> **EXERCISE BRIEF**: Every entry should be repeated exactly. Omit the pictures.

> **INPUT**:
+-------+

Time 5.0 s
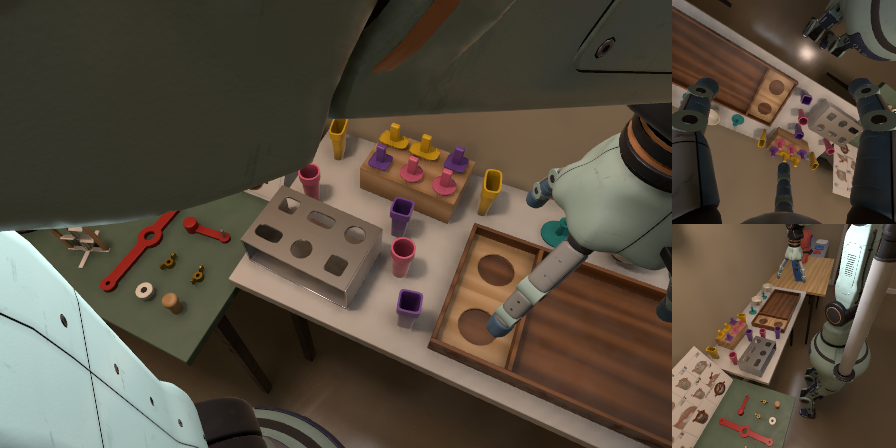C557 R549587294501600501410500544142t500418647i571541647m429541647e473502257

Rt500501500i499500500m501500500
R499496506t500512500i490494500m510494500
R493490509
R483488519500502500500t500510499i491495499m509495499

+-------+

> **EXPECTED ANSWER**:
Time 5.0 s
C557 R549587294501600501410500544142t500418647i571541647m429541647e473502257

Rt500501500i499500500m501500500
R499496506t500512500i490494500m510494500
R493490509
R483488519500502500500t500510499i491495499m509495499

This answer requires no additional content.